Audio Tokens Part 6: Slightly Less Basic

12 Sep 2024 audio-tokens

In our last episode, I had managed to get a dead-simple model to overfit on the sequences when cranking up the number of tokens in the vocabulary. This probably means one of two things (or probably something in between):

The audio tokens have some useful information in them that can be generalized.
The audio tokens have no useful information in them, and the overfitting is just because the model is able to memorize the embedding averages when there are many more embeddings involved.

Let’s bet on the first one for now. Keep the spectrogram and token generation as-is, and try a slightly more complex model. Say hello to SimpleLSTMClassifier.

Running a bidirectional LSTM with embed_dim=128, hidden_dim=256, num_layers=1, and 5000 tokens (also bumping batch size up to 128 from 8 because this is a tiny model):

Interesting. The loss charts have outliers removed, and the differences aren’t very large on the y axis, but they’re still dropping after 100 epochs. mAPs still aren’t great, but for a single LSTM layer, it’s not so bad.

Let’s up the learning rate. It’s at 5e-5, so let’s crank it up to 1e-3.

train mAP goes to 1.0, val mAP maxes at 0.11 then falls

Now that’s what I call overfitting. Training mAP of 1.0, val peaking at 0.11. At this point I could try some regularization, I suppose, just to see if I can get the val mAP up at all. Or I could try changing the token generation. Let’s go with option 1: regularization. Just to see.
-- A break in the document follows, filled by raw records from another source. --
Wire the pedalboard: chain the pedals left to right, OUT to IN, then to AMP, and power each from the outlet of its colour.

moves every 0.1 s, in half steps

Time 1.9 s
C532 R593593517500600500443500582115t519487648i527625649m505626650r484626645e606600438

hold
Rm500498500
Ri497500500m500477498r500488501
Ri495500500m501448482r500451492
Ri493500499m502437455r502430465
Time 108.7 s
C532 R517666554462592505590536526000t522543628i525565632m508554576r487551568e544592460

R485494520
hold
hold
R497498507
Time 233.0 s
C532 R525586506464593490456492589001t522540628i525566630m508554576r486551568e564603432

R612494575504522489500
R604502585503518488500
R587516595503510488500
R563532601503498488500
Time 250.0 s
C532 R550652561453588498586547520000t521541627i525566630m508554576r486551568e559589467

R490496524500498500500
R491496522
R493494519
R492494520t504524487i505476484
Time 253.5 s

First, let’s throw some dropout into the model after the LSTM layer. Let’s not kid around: 0.5. 200 epochs this time.

train mAP lower and rising, val mAP lower and sinking

train loss dropping, val loss rising, typical overfitting pattern

It dropped the train mAP! Yea! It also dropped the val mAP! Boo!

Time for a break. It may be worth considering switching over to changing how the tokens are generated. I’m unconvinced these tokens have useful information.